- Country: Republic of China
- Location: Minxiong, Chiayi County, Taiwan
- Coordinates: 23°32′02″N 120°28′31″E﻿ / ﻿23.53389°N 120.47528°E
- Status: Operational
- Construction began: January 2002
- Commission date: December 2003 (Unit 1) August 2021 (Unit 2)
- Construction cost: NT$14.4 billion for unit 2
- Operator: Chiahui Power Corporation

Thermal power station
- Primary fuel: Natural gas

Power generation
- Nameplate capacity: 1210 MW

External links
- Commons: Related media on Commons

= Chiahui Power Plant =

Power plant in Minxiong, Chiayi County, Taiwan

The Chiahui Power Plant (嘉惠電廠 (嘉惠电厂, Jiāhuì Diànchǎng)) is a gas-fired power plant in Songshan Village, Minxiong Township, Chiayi County, Taiwan.

==History==
The construction of the power plant began in January 2002 and the commissioning of unit 1 of the plant was done in December 2003. The project is the first independent power producer project in Taiwan. In July 2020, the power plant was awarded Occupational Safety and Health Administration Agency's Model Site Award. A second unit was added to the plant beginning in December 2018; it was commissioned in August 2021.

==Ownership==
Asia Cement Corporation (ACC) and its affiliates owns 59% of equity share, while J-Power owns 40%. The remaining 1% share is owned by other private shareholders. In September 2020 J-Power sold all its shares to ACC.

==Generation units==
The power plant has a total installed generation capacity of 1210 MW, consisting of two generation units.

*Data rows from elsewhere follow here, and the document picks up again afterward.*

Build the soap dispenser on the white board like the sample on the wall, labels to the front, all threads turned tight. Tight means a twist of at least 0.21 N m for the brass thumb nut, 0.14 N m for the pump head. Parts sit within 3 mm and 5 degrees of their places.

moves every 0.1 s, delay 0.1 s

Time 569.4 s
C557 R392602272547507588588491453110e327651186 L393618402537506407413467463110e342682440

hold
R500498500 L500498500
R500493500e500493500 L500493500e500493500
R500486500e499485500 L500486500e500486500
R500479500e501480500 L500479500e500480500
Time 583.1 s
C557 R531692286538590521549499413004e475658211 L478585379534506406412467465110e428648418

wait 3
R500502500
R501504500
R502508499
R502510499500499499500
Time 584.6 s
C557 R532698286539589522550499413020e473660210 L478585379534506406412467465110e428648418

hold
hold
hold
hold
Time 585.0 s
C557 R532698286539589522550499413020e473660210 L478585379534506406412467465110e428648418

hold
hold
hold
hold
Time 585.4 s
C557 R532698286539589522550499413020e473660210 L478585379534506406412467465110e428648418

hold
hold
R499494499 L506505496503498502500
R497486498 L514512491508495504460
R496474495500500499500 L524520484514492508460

Unit 1 has an installed capacity of 670 (or 700) MW. It consists of multiple-shaft combined cycle unit with one steam turbine-generator, three gas turbine generators and three heat recovery steam generators, designed for natural gas firing. The gas turbine generators came from General Electric with F-class technology and was shipped in 2002. Each has 18-stage axial compressor and 3-stage turbine. It also features a cold-end drive and axial exhaust.

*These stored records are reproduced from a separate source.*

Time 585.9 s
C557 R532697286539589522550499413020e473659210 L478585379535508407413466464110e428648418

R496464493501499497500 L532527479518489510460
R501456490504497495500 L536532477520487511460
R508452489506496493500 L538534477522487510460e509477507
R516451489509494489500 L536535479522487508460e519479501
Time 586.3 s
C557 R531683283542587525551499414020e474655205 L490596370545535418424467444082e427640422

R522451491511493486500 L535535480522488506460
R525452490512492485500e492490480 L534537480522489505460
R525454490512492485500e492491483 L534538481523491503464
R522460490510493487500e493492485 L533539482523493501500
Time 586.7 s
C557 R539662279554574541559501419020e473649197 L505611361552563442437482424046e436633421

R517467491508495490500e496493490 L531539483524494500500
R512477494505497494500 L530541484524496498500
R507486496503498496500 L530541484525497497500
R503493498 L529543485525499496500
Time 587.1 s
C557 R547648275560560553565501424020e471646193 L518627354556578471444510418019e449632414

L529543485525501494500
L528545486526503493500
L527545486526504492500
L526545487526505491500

Unit 2 has an installed capacity of 510 (or 535) MW.

==Function==
The power plant is designed for intermediate load operation with daily startup and shutdown to sell power to match the power dispatch schedule of Taipower. The whole generated electricity is sold to Taipower.

==Transportation==
Chiahui Power Plant is accessible west from Minxiong Station of Taiwan Railway.